Et, exaspérée, brusquement elle lui tourna le dos.

Ce soir-là encore, Huguette, une fois seule chez elle, se sentit submergée de détresse.

Mais, l’excès de cette douleur évoqua un rapprochement.

Avec une indicible douceur, Huguette se rappela. Elle entendit de nouveau la voix mâle qui, cet après-midi, disait éloquemment pourquoi il faut qu’on soit quelquefois un intrus parmi les siens.

Elle revit le tendre rayonnement des sombres prunelles bleues.

Et elle se retrouva vaillante, fière de souffrir la noble souffrance qu’un autre avait connue.

C’était, à son insu, toute sa jeunesse qui palpitait en elle, — l’éternelle Jeunesse confiante en la vie, transportée de mystérieuse espérance.

Elle sourit, heureuse.

N’avait-elle pas un ami, désormais un frère d’âme ?

Elle s’endormit, ce divin sourire aux lèvres, d’un sommeil ineffable où son cœur veillait et chantait…


IV


Ce jour d’octobre, Huguette servait le café sur la terrasse qui régnait tout le long du château.

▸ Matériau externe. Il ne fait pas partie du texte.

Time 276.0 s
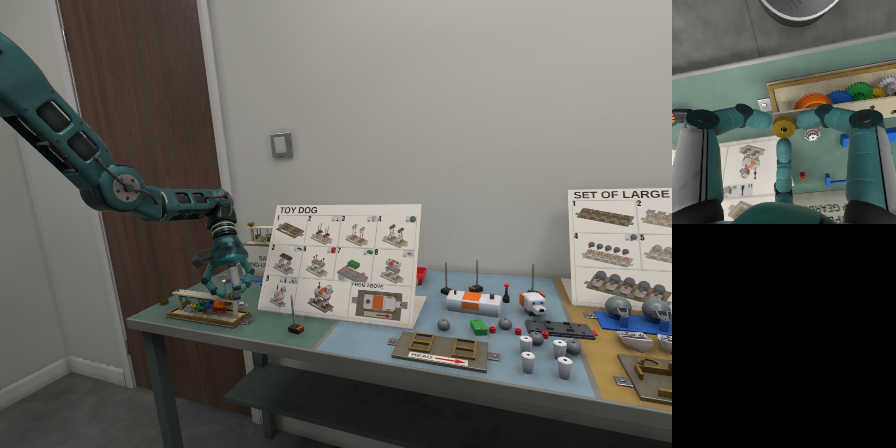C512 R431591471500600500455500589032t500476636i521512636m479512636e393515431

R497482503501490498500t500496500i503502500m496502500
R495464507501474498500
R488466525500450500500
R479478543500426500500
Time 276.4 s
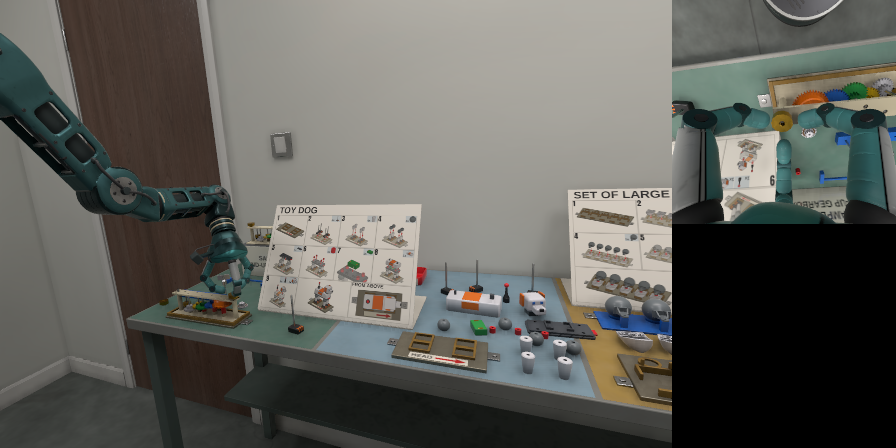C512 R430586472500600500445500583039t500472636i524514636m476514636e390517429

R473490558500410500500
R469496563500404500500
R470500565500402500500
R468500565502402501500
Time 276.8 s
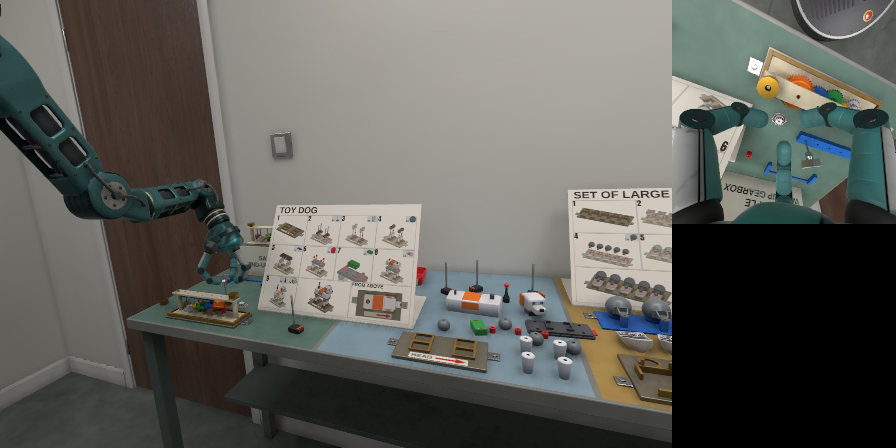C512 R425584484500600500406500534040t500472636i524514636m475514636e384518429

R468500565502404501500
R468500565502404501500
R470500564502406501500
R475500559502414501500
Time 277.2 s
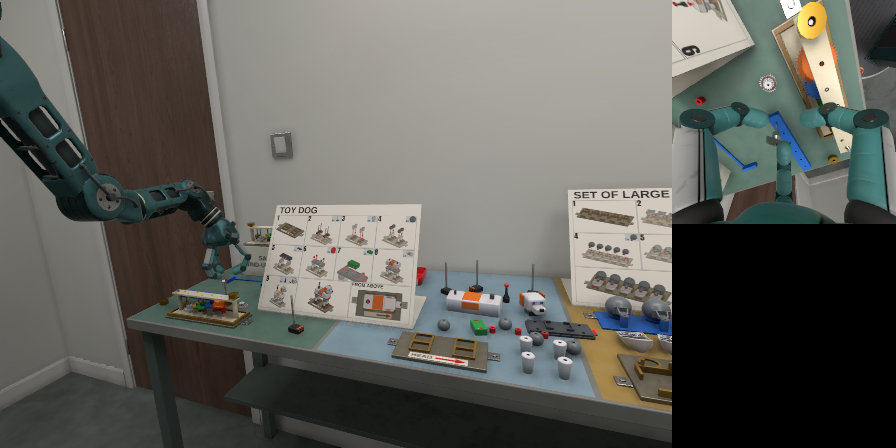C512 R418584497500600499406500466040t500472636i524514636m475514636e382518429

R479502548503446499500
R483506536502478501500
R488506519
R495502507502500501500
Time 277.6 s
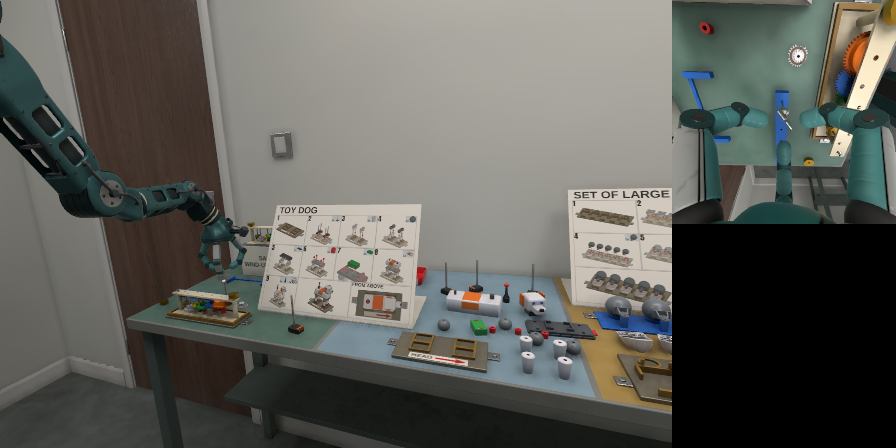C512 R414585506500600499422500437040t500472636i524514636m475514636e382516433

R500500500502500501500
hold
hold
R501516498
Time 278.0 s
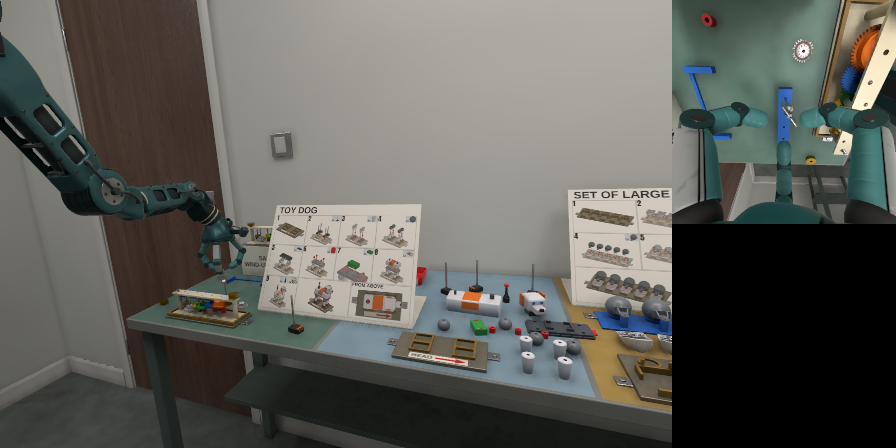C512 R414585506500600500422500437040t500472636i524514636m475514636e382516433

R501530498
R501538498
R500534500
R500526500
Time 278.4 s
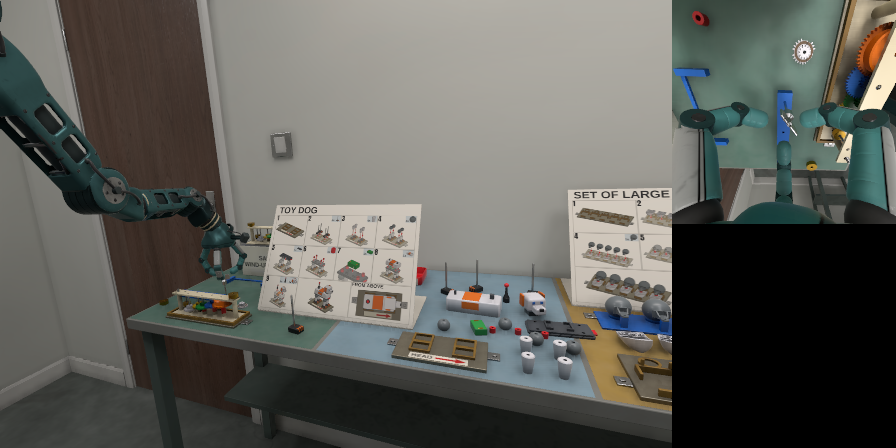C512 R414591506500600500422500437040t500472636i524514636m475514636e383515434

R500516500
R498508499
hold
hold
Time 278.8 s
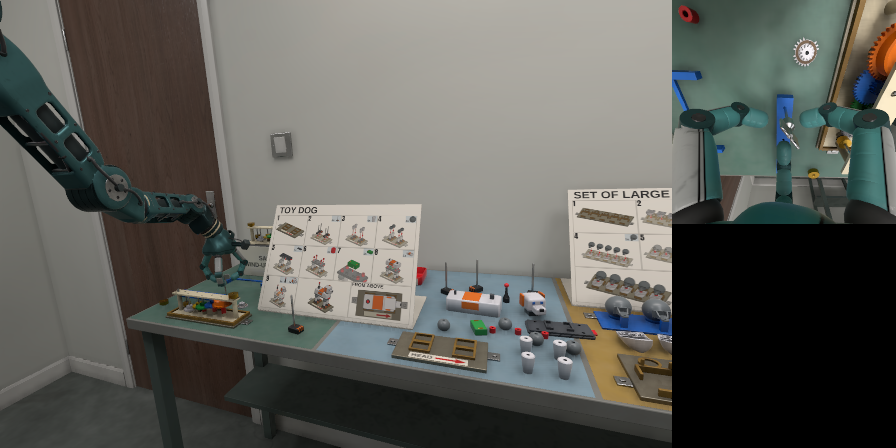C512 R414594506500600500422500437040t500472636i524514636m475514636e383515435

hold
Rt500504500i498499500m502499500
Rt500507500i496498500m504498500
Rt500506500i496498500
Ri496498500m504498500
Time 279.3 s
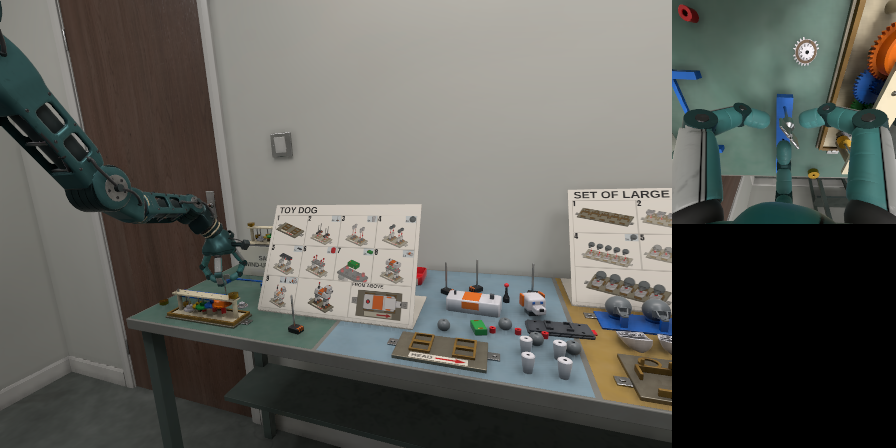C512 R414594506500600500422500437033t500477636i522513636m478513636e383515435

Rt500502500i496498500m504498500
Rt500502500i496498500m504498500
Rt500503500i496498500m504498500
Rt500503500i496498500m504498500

C’était l’automne méridional avec sa non pareille séduction et son incomparable splendeur.

Comme si elle eût participé à la joie ambiante, Huguette, alerte et gaie, s’acquittait de ses gracieuses fonctions avec un charme nouveau.

C’est que l’amour est un grand enchanteur qui transfigure tous ceux qu’il touche.

Huguette ne croyait pas aimer, — elle n’en était pas loin, — mais chaque rencontre lui prouvait qu’elle avait inspiré un de ces sentiments profonds qui sont l’orgueil d’une femme, et cette certitude suffisait à l’envelopper d’une gloire.

Les hôtes du château subissaient l’attraction de ce rayonnement sans pouvoir soupçonner la cause intime d’où il émanait.

Ils la regardaient, y compris M. et Mme d’Aureilhan, avec ce plaisir attendri qu’inspire ce qui est jeune et beau, ce qui captive le cœur en même temps que les yeux.

Ce sentiment, néanmoins, s’amoindrissait d’une restriction chez deux des personnes présentes.

Il y avait là seulement M. le notaire Pranzac et sa femme, Mme de Lavardens et René.

Tous quatre avaient « dîné » au château selon le terme accoutumé qui, dans tout le sud-ouest de la France, désigne le repas du midi.